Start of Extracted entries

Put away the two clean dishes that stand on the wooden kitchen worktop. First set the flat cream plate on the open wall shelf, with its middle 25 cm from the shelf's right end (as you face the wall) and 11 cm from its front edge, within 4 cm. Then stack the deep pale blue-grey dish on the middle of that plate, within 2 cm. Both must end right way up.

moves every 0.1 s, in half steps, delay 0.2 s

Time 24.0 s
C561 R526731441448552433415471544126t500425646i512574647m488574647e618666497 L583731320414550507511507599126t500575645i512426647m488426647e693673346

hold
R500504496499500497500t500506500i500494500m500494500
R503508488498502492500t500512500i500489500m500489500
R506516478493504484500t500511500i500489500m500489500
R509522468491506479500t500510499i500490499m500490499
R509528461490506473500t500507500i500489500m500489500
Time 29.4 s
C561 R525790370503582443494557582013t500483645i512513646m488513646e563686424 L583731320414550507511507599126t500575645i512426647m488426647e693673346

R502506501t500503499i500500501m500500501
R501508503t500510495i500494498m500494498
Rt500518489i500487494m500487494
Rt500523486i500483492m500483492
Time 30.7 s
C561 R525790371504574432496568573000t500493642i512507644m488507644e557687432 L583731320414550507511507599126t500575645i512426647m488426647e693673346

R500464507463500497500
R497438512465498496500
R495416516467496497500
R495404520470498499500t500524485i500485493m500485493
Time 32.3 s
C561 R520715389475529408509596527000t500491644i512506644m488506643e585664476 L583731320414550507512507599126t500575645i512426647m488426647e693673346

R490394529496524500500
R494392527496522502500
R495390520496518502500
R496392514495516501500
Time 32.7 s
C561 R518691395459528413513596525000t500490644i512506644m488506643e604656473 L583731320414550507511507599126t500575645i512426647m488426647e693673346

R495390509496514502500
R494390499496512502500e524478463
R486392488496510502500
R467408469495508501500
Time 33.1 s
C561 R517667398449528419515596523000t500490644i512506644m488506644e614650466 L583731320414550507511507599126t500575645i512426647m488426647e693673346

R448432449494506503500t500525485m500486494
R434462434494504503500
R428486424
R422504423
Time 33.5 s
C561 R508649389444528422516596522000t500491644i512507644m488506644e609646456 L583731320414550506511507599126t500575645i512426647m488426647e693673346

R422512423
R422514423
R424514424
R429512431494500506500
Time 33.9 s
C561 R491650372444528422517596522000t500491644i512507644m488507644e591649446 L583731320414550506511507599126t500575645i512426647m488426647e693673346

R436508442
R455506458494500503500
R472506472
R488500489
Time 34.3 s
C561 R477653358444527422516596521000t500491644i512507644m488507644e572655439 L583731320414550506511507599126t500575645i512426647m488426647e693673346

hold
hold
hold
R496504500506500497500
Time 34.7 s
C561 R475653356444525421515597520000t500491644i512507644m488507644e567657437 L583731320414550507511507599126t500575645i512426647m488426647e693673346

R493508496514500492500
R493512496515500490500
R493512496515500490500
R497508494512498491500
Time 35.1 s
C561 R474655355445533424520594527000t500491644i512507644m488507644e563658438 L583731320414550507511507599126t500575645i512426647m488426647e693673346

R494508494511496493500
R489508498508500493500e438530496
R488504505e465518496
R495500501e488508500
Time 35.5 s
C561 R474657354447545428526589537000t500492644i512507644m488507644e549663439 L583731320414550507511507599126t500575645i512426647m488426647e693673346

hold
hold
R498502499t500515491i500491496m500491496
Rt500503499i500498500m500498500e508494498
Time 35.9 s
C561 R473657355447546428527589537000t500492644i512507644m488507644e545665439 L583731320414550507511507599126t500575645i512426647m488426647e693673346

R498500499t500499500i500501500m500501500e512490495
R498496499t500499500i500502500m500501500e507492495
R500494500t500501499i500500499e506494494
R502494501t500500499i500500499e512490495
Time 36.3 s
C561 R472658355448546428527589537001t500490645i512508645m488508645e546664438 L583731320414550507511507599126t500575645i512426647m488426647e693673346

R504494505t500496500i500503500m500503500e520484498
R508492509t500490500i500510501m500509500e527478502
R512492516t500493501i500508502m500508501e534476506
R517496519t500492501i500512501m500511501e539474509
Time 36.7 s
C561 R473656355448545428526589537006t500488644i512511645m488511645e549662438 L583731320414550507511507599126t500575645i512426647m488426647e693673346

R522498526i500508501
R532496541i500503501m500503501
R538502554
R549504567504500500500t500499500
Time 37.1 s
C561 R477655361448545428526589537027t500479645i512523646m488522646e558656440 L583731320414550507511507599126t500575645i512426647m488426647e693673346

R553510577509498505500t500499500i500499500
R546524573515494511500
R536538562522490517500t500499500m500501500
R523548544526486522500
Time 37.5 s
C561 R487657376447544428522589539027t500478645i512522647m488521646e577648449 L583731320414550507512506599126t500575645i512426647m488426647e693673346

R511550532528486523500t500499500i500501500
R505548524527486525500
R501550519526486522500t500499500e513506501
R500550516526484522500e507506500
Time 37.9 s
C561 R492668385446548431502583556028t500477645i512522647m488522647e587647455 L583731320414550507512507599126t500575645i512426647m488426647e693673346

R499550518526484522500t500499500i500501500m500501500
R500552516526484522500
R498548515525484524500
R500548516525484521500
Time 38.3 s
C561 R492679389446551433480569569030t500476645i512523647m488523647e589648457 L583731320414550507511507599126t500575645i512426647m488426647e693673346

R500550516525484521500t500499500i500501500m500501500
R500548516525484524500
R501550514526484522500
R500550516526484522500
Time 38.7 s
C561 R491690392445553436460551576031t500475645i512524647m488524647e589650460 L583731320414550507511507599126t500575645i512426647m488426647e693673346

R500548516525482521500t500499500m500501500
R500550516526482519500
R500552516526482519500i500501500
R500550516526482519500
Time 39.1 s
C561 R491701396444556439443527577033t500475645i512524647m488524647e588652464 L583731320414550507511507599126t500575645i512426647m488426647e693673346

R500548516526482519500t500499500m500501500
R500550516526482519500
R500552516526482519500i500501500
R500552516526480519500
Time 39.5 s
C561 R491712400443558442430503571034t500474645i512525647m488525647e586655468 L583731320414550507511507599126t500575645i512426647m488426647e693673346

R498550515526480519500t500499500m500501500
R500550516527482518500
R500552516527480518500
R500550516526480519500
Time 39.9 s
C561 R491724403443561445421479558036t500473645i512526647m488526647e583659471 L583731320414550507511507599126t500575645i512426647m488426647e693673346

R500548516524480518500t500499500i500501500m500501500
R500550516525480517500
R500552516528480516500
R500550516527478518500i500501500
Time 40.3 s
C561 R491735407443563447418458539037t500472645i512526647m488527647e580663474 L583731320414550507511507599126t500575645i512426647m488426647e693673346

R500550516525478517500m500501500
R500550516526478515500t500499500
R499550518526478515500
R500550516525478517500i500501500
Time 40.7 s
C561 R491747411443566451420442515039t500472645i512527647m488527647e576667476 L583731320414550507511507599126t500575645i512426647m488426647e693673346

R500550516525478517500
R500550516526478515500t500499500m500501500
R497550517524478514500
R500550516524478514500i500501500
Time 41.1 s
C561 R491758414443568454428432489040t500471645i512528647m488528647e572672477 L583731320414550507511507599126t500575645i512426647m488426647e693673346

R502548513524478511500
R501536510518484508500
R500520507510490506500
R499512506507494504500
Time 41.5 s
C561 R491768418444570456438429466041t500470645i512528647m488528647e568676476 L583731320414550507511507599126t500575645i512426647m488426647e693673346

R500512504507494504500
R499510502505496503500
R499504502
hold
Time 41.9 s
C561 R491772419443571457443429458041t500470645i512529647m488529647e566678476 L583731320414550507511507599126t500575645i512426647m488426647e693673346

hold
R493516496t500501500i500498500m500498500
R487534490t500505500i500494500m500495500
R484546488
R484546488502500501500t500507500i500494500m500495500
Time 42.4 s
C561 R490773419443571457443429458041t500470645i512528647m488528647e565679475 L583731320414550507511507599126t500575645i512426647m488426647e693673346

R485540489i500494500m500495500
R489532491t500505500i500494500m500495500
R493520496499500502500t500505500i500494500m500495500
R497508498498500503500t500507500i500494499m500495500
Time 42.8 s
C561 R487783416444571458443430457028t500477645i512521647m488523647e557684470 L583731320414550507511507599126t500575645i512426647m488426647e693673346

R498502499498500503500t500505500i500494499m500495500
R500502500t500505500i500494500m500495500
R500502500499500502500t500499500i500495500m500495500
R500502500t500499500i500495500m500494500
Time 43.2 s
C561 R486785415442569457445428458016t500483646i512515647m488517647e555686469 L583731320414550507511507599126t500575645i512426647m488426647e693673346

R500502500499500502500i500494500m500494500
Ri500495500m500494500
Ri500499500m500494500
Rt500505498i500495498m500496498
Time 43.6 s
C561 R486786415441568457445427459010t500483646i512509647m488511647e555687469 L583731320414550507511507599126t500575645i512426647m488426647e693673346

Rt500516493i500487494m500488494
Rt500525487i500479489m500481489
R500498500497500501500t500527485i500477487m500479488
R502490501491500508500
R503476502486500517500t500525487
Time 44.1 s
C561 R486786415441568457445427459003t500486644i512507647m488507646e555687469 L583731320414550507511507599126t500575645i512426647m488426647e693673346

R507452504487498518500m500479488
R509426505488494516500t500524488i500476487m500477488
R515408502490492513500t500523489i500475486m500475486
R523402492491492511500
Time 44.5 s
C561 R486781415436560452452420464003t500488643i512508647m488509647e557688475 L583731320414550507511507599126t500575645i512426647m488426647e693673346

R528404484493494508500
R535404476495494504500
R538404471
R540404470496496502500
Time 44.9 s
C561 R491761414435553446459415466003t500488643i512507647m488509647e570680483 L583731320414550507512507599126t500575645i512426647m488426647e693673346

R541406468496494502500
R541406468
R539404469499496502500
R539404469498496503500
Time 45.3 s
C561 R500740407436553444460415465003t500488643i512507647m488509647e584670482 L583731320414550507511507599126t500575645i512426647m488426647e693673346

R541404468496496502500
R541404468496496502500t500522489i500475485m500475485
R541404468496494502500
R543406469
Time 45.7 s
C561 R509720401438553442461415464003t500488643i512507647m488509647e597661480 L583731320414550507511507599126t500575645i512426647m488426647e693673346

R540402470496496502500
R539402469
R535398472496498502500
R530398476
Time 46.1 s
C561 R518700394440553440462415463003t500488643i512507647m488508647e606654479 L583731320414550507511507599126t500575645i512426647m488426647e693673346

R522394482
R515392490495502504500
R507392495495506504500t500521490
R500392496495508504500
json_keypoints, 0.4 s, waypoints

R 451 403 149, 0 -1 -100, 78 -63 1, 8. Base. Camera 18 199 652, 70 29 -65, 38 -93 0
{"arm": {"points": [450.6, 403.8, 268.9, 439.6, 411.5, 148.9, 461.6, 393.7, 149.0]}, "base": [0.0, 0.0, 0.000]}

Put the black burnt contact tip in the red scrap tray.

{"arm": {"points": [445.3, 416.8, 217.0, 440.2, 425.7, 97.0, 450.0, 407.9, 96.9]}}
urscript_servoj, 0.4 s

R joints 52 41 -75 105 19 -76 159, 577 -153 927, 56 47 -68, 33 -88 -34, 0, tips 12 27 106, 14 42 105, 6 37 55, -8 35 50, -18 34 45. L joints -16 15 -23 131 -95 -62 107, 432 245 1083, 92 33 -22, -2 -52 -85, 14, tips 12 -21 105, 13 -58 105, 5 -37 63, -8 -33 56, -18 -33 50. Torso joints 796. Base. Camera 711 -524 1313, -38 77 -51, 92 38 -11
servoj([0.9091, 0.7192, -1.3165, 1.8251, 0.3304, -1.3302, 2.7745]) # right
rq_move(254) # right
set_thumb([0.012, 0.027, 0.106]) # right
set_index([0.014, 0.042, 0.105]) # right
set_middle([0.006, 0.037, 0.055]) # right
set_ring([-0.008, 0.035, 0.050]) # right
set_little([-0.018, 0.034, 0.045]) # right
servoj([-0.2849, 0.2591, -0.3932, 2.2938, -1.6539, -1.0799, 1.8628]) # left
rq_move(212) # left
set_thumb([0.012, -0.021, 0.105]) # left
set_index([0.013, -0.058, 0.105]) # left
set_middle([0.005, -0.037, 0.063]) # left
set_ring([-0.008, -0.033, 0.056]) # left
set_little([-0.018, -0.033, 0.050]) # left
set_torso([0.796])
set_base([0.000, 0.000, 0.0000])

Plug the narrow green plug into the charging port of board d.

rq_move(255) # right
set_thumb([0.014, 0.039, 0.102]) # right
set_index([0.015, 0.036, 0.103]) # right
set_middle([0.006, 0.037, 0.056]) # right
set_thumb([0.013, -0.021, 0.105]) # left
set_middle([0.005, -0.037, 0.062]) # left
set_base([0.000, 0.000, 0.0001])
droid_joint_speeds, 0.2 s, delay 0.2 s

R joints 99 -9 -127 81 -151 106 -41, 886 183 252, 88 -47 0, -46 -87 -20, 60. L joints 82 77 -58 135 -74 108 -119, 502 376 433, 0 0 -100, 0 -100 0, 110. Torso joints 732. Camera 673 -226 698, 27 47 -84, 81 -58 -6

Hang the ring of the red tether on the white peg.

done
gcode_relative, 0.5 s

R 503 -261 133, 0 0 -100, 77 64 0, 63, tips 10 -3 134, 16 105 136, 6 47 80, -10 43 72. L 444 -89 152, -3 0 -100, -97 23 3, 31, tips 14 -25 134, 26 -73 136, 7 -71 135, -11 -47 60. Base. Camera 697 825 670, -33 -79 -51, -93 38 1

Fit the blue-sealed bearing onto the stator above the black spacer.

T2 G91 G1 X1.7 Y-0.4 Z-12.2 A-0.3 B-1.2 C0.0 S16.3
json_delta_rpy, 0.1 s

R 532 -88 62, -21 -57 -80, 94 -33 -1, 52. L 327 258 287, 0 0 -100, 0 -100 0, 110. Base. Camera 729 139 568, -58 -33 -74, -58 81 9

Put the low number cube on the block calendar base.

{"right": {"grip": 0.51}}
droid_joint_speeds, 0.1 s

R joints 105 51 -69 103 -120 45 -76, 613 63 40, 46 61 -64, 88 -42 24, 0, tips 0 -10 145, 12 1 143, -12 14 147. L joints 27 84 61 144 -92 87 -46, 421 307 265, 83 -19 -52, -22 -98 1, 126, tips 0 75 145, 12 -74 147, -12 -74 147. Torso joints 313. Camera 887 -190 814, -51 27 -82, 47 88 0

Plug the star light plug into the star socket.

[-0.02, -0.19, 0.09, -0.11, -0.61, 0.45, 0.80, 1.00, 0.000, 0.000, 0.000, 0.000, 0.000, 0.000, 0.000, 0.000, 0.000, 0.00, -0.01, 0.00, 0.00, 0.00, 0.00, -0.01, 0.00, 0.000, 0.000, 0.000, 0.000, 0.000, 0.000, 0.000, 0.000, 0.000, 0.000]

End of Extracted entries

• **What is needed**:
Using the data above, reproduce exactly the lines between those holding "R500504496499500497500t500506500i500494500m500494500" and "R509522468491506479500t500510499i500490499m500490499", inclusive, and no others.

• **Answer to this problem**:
R500504496499500497500t500506500i500494500m500494500
R503508488498502492500t500512500i500489500m500489500
R506516478493504484500t500511500i500489500m500489500
R509522468491506479500t500510499i500490499m500490499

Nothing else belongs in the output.